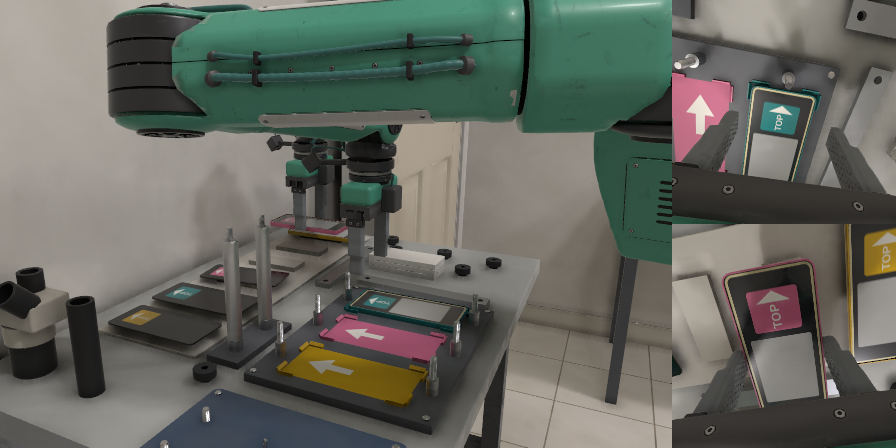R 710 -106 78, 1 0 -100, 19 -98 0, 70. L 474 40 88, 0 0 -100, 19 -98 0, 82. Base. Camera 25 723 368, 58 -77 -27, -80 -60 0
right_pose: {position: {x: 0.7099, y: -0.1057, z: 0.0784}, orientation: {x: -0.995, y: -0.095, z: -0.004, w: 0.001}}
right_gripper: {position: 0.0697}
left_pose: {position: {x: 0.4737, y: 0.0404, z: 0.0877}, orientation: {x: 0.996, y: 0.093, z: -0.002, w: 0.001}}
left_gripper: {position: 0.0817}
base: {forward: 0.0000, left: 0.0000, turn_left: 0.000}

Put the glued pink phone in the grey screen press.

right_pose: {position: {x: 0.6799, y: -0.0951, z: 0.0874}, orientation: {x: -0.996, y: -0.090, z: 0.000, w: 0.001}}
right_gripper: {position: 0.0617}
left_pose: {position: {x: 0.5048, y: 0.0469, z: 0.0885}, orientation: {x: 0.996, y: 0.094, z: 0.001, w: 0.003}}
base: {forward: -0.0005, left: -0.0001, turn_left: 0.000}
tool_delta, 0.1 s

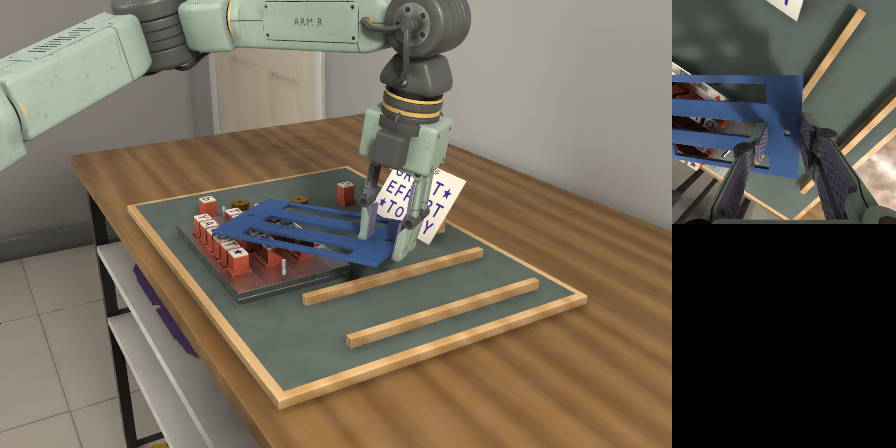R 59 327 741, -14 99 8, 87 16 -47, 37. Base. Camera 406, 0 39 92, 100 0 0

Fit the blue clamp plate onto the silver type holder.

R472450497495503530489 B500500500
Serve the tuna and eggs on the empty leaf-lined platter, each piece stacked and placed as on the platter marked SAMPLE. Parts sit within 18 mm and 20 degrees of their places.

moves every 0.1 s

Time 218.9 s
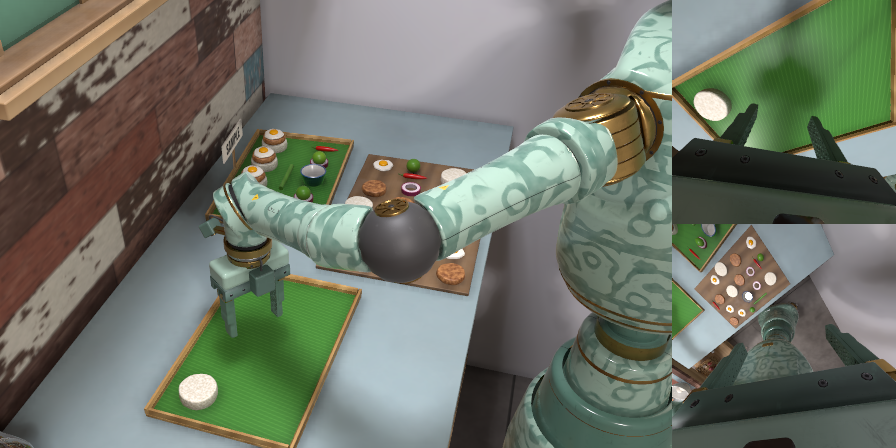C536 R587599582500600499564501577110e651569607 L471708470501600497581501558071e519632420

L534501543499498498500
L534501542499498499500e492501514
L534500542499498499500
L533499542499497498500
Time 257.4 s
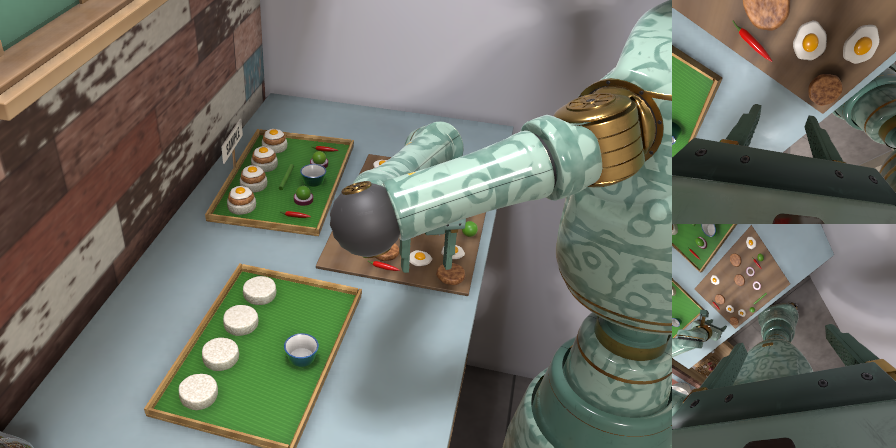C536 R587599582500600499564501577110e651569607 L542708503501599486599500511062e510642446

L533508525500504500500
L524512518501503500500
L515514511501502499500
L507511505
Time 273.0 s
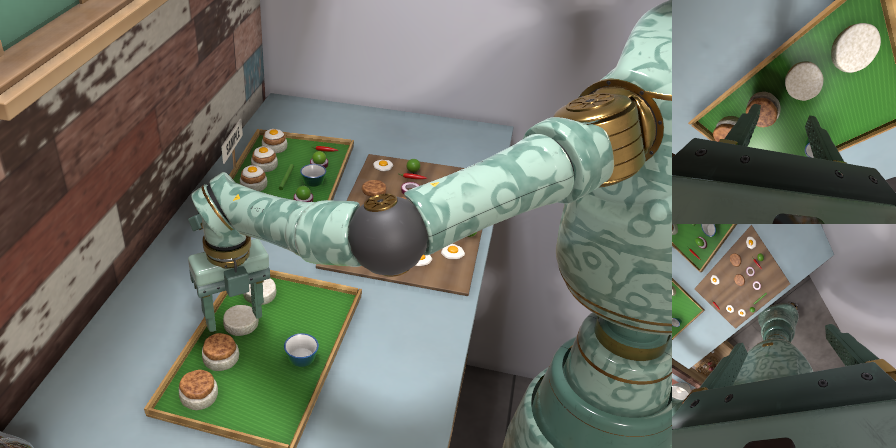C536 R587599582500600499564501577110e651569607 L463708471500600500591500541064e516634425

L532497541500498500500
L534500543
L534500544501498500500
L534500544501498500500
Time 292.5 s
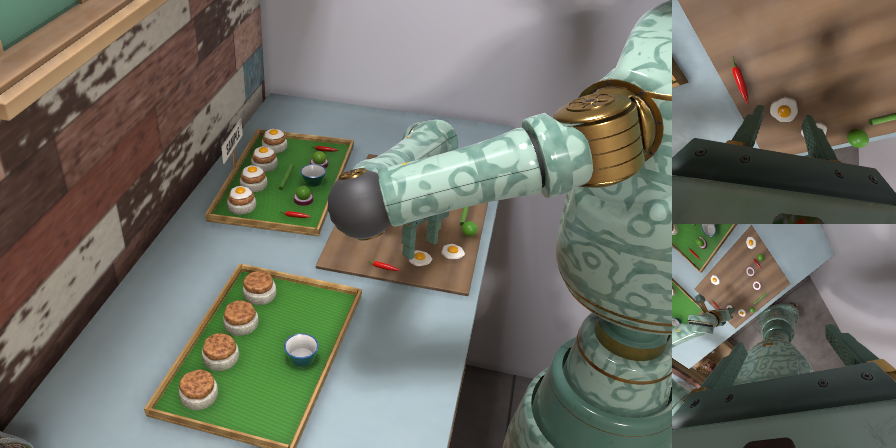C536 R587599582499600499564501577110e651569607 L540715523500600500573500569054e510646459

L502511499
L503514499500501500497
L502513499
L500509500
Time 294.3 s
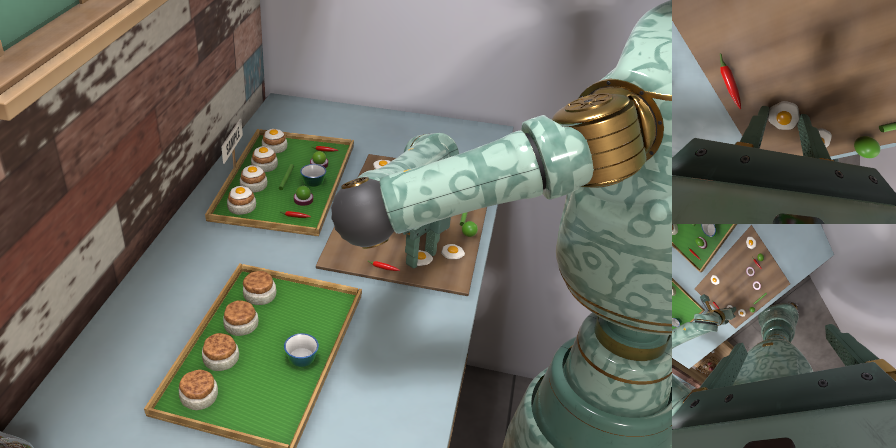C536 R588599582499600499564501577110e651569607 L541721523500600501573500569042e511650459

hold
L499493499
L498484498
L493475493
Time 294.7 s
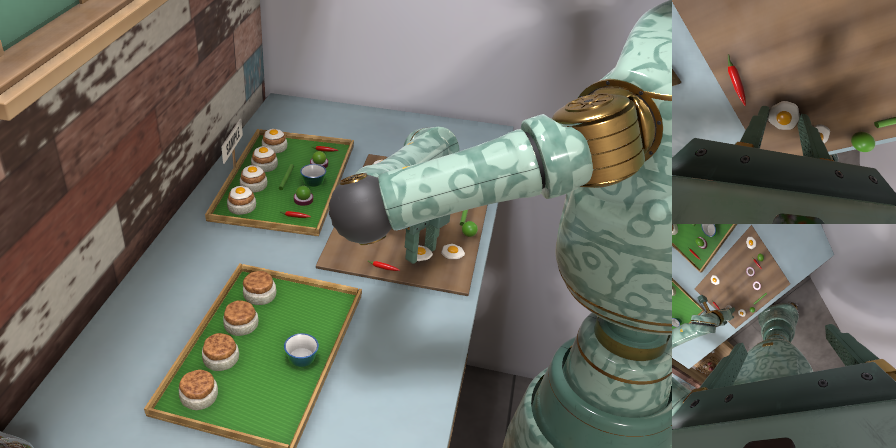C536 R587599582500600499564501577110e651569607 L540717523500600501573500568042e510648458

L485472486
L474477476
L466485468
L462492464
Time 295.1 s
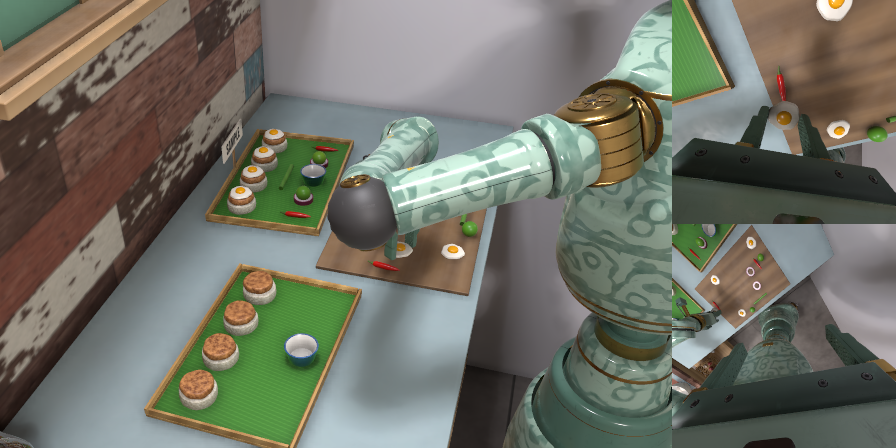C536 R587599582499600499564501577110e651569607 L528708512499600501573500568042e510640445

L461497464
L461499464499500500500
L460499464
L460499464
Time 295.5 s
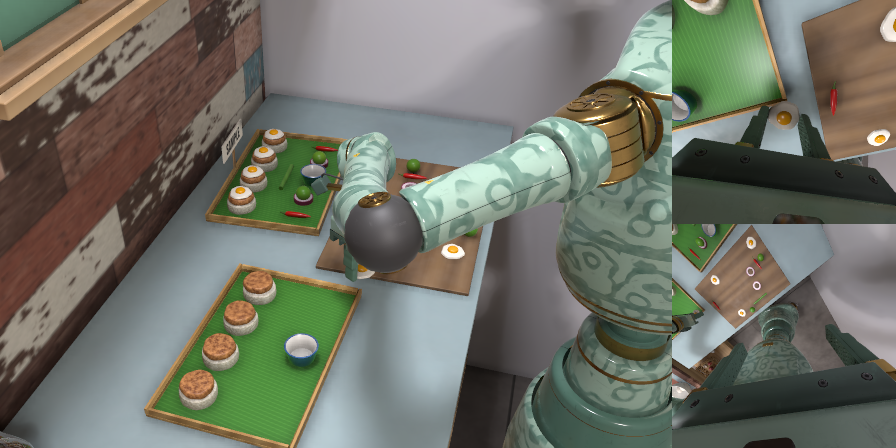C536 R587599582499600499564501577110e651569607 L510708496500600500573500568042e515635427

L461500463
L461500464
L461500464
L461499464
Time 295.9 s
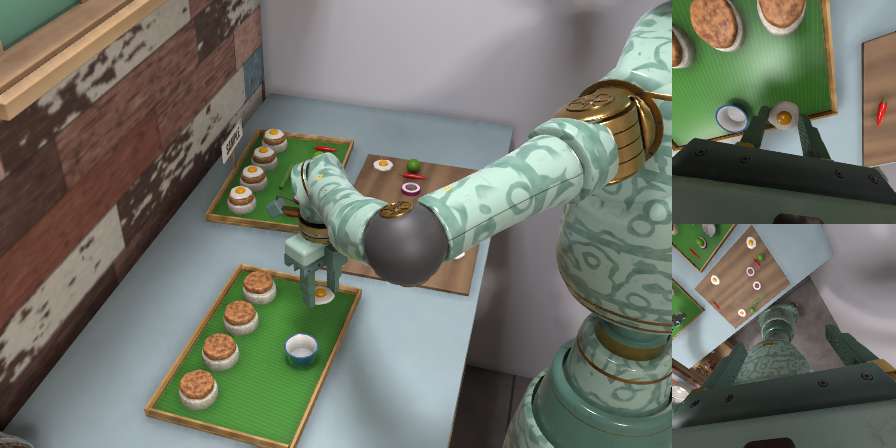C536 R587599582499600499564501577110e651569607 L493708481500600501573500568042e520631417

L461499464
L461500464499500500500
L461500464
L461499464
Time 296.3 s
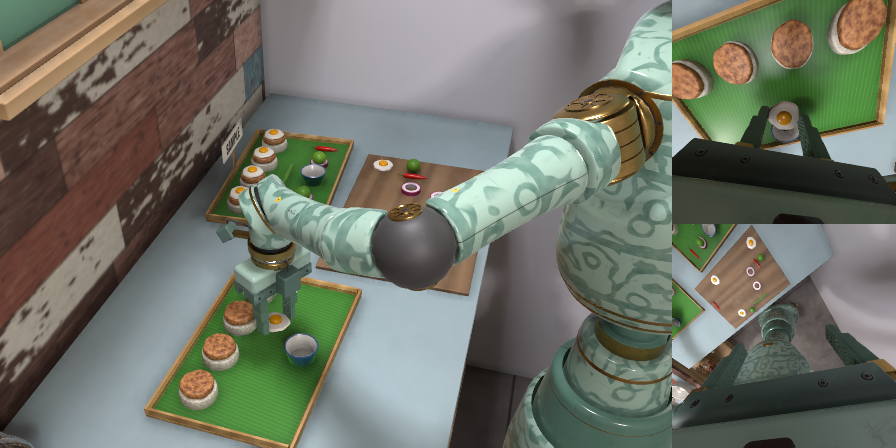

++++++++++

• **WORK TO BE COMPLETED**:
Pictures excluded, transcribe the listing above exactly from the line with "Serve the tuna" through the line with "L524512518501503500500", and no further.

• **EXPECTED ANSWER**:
Serve the tuna and eggs on the empty leaf-lined platter, each piece stacked and placed as on the platter marked SAMPLE. Parts sit within 18 mm and 20 degrees of their places.

moves every 0.1 s

Time 218.9 s
C536 R587599582500600499564501577110e651569607 L471708470501600497581501558071e519632420

L534501543499498498500
L534501542499498499500e492501514
L534500542499498499500
L533499542499497498500
Time 257.4 s
C536 R587599582500600499564501577110e651569607 L542708503501599486599500511062e510642446

L533508525500504500500
L524512518501503500500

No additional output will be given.